As backdrop, Krakauer spends a large portion of this book chronicling the way in which Osama Bin Laden orchestrated the American invasion of Afghanistan via terrorist activity (culminating in the attacks of September 11th). He wanted to lure the Americans into an unwinnable quagmire where America would be somehow exposed. From their, Krakauer details the manner in which the Bush government steered American opinion toward war in Iraq and, once there, how they continued to massage and spin the truth in order to maintain the popularity of the war on the home front.

There is an excellent side story detailing the saga of Jessica Lynch, the soldier taken captive in Iraq in the first days of the war. What was fed to the public ("She went down fighting to the death") compared to the truth ("She was on a maintenance team, her vehicle was involved in a serious accident, she suffered serious injuries, was transported by Iraqis to an Iraqi hospital where she received compassionate care and never once discharged her gun) is startlingly unscrupulous. It's ironic that Pat Tillman was one of the 1000 Rangers deployed in the Jessica Lynch "rescue mission."

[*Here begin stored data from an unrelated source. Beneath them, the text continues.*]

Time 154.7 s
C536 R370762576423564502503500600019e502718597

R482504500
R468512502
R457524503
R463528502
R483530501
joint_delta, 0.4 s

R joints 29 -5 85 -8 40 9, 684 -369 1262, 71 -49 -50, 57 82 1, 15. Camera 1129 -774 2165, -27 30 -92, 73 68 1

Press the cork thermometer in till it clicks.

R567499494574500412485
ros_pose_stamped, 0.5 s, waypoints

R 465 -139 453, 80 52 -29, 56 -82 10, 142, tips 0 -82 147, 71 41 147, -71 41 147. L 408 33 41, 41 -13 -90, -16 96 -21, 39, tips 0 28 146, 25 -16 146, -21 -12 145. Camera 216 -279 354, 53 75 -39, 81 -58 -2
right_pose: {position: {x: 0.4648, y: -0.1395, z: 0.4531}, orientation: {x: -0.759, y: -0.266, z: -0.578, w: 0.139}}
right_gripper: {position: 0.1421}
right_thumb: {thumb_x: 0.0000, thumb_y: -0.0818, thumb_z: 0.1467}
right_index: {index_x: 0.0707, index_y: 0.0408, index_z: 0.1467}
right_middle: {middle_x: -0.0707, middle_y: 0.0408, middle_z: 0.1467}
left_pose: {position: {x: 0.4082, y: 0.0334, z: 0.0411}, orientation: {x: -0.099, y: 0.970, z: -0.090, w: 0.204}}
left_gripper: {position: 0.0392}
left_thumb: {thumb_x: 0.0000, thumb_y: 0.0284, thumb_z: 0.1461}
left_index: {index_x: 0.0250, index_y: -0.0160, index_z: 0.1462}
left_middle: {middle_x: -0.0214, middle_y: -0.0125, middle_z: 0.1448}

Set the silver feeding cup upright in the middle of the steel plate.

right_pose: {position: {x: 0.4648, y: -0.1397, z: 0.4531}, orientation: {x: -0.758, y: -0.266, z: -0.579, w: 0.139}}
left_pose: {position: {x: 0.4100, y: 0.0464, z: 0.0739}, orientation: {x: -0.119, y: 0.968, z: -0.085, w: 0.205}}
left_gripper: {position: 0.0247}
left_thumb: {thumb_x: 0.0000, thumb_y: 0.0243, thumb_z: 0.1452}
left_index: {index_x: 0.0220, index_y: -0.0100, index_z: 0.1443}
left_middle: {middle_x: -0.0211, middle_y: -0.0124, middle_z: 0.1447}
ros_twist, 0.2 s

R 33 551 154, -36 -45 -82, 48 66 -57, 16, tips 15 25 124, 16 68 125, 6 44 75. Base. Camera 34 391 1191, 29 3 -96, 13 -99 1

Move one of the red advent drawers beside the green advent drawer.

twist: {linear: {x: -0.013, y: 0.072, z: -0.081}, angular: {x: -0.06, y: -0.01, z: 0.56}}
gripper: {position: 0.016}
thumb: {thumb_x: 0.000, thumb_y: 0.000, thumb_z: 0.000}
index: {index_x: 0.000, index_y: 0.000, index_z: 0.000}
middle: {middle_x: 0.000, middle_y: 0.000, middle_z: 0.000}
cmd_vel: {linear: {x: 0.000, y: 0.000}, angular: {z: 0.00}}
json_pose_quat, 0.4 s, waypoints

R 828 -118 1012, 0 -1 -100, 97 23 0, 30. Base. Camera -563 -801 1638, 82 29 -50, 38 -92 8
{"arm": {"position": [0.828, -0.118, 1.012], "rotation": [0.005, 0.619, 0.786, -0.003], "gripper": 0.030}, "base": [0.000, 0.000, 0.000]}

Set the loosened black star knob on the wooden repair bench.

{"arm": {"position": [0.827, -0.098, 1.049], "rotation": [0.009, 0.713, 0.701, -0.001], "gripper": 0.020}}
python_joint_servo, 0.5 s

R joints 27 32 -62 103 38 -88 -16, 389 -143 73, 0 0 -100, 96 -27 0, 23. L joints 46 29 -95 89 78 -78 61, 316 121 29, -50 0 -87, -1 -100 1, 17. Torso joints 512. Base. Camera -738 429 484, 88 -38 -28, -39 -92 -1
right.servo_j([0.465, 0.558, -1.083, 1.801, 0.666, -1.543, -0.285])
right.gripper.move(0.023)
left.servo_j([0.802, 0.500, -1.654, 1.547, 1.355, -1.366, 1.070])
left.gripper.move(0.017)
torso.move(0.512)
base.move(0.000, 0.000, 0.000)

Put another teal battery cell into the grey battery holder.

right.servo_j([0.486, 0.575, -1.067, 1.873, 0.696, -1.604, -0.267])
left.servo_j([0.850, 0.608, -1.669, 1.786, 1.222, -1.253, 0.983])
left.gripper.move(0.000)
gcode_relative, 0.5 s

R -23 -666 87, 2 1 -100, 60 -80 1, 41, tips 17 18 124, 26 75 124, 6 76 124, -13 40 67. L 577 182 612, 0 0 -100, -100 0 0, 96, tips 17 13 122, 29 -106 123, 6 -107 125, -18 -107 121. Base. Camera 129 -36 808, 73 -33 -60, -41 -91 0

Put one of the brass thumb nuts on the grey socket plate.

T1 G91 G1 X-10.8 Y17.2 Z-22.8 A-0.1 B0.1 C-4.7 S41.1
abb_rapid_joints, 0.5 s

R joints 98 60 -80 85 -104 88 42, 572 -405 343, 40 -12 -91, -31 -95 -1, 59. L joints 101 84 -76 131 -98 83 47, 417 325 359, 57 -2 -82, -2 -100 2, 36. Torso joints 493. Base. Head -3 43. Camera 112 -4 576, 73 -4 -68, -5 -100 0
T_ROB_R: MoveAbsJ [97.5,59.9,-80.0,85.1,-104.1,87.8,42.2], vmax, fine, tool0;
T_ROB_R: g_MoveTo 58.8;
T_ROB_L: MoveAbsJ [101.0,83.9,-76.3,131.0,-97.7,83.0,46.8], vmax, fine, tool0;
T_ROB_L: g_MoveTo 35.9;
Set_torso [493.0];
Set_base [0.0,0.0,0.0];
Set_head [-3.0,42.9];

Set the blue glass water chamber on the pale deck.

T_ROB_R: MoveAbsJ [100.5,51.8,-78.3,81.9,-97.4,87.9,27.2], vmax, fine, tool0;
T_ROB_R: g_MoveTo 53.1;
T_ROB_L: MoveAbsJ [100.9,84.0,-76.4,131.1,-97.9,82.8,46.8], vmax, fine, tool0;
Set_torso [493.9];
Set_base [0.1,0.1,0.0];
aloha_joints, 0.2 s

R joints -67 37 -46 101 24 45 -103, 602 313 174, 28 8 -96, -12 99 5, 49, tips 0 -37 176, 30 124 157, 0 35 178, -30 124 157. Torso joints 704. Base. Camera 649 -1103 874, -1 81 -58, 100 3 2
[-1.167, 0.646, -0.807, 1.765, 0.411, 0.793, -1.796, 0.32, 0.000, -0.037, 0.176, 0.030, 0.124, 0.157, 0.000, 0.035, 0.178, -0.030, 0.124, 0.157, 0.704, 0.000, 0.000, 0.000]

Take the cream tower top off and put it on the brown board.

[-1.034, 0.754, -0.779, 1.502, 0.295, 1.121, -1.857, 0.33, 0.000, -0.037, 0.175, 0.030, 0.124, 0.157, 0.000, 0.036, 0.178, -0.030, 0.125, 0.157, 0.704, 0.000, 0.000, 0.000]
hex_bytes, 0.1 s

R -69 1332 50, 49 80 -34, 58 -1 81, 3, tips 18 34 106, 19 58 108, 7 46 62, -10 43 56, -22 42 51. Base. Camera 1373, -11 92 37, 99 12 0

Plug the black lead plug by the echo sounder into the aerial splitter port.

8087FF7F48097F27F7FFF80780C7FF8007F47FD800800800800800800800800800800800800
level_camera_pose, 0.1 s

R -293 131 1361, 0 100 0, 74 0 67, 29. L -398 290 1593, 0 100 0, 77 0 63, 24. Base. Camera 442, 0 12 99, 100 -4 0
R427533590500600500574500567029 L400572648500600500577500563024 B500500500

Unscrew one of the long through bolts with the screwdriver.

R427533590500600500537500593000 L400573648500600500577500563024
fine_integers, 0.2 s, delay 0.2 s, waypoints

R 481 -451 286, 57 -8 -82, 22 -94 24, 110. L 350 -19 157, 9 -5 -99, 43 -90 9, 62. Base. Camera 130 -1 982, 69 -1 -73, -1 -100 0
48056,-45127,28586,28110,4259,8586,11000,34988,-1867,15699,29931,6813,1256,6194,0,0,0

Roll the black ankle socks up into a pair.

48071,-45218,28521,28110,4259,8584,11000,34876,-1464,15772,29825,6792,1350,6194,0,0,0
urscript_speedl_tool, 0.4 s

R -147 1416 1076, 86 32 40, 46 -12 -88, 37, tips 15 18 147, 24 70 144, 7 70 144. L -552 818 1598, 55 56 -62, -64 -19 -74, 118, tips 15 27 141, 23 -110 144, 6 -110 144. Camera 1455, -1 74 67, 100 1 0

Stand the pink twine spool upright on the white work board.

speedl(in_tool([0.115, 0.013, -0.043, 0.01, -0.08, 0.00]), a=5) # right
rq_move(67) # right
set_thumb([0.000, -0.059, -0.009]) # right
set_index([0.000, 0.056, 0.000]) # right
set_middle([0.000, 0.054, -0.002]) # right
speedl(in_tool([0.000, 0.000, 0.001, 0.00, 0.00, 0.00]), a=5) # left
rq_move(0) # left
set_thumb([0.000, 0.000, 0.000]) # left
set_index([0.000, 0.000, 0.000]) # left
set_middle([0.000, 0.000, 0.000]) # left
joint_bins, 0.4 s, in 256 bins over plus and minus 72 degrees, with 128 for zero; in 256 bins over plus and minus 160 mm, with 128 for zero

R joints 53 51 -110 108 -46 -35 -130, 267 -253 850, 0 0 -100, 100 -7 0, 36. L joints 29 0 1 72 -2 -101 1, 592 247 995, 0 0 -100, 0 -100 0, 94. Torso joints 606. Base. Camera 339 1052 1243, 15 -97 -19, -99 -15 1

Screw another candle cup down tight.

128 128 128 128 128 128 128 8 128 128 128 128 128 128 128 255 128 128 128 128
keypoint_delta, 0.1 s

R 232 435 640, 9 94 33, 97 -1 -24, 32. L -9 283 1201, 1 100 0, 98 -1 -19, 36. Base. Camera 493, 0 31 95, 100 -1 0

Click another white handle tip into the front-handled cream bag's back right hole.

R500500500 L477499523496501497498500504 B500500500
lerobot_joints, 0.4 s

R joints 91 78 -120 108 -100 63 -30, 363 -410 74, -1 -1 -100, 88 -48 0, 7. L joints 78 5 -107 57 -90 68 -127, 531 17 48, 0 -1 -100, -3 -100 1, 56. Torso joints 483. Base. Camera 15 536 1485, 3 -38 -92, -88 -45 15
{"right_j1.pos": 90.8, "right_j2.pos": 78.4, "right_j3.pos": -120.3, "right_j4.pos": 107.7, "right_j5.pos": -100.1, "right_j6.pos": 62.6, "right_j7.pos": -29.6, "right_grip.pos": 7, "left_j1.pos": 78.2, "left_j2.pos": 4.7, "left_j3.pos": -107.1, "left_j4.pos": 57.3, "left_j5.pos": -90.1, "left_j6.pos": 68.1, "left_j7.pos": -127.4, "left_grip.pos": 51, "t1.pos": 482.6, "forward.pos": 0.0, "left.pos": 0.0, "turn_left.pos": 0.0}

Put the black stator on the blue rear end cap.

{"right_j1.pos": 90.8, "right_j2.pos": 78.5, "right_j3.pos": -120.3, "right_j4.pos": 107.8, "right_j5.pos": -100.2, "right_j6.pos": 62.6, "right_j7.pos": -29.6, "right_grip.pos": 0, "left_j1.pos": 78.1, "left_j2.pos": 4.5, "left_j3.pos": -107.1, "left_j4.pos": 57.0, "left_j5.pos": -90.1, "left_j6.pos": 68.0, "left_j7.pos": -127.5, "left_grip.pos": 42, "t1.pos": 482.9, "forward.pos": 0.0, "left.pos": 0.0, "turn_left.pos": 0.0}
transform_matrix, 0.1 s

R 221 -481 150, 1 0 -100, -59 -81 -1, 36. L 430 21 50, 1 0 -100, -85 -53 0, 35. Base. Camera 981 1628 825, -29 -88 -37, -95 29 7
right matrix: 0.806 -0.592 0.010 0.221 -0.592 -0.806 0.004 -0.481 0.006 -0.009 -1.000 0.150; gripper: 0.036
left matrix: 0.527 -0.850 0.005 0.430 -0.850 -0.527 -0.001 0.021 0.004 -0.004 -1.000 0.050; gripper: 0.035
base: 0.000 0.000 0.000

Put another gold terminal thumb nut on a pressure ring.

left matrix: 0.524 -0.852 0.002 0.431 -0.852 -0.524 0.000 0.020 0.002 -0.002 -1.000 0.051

So it comes as no surprise that Pat Tillman's death in Afghanistan was used and abused in the same manner. When Tillman died in 2004, Bush was up for re-election and a series of embarrassing setbacks was promising to do real harm to his chances at a second term. The Tillman cover-up was done in order to dilute the negative publicity generated by the disaster unfolding in Fallujah and Abu Ghraib in Iraq. Lauding the sacrifice of Pat Tillman, easily America's most famous soldier, became a political toy to lessen the damage of other stories. Death by "friendly fire" simply didn't fit the hero narrative.

Once Krakauer begins to unravel the complicated web of lies, deceits and half-truths told by the army and the Bush Administration is becomes hard to stomach. Literally. There were moments during the latter half of this book where I felt physically ill about the way in which someone's legacy could be so misrepresented and trodden on so completely.

Where Men Win Glory is a difficult book to finish. It's sickening look as the way in which out leaders use and abuse us in order to maintain power and further their own agendas. The fact that Tillman's death was used as propaganda to muscle through a particularly difficult news cycle. If you weren't disenchanted with your leaders before reading this, you most certainly will be when you finish.